Федосья положила Полинку в люльку, подвешенную около кровати, и прилегла. Вспомнилось ей, как поженились они с Габидуллой. Этот щупленький татарин был очень стеснительным и хмурым. Никогда не ходил на вечёрки, а мастерил дома что-нибудь.

– Сходи, Габидулла, с парнями да с девушками пообщайся, – уговаривали его родители.

– Что мне эти пустые разговоры. Я лучше вон табуретку эту поправлю, а то совсем ножки расшатались.

Отец с матерью уже давно махнули рукой. Видно быть сыну бобылём.

Федосья же не была обделена вниманием парней. Многие хотели свататься к ней. Но на вечёрках она давала понять, что их ждёт отказ. Поэтому никто так и не решился позвать её замуж. И её мать тоже вздыхала, что, наверное, не дождётся внуков. Но всё решил случай.

Таким же вот хмурым ноябрьским вечером, когда луна уже освещала окрестности, а на небе зажглись звёзды, Федосья пошла по воду на реку. Она не любила носить на коромысле, всегда просто держала вёдра в руках. Первый тонкий лёд был ещё не так крепок, но около берега хорошо прихватило, и Федосья дошла до большой полыньи на середине реки. Зачерпнула одно ведро, поставила у ног и хотела уже опустить в воду другое ведро, как лёд резко затрещал под ногами, и Федосья очутилась в ледяной воде.

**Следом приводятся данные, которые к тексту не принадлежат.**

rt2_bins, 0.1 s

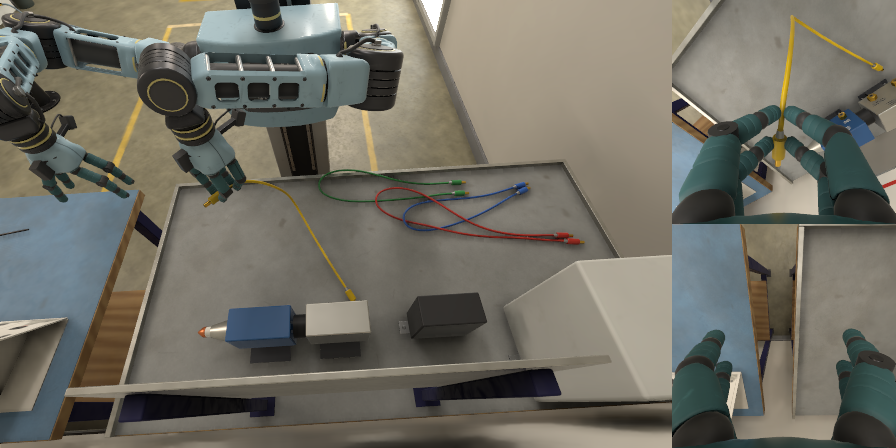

Она барахталась, пытаясь выбраться, но краешек льда всё время обламывался. Одежда отяжелела от воды и тянула вниз. Федосья почувствовала, как погружается в воду с головой. Она успела, приподняв голову, захватить воздуха и пошла на дно. Перед глазами промелькнуло лицо матери. Что ж теперь с ней будет? Какое горе – дочь-утопленница.

Вдруг какая-то сила вынесла её на поверхность. Федосья жадно вдохнула воздух. Кто-то вытолкнул её на лёд. Она упала в изнеможении и попыталась подняться. Вскоре увидела, как на кромку льда вылез какой-то мужик. Он подхватил её на руки и побежал к берегу.

– Куда ты меня тащишь? – только и могла спросить Федосья.

– Домой, куда же ещё, – глухой голос мужика добавил страху.

– Куда это домой? К себе что ли? Ну-ка отпусти меня! Ишь какой нашёлся! – пыталась вырваться Федосья.

– Дура! К тебе домой, доставлю матери. Пусть сама выхаживает.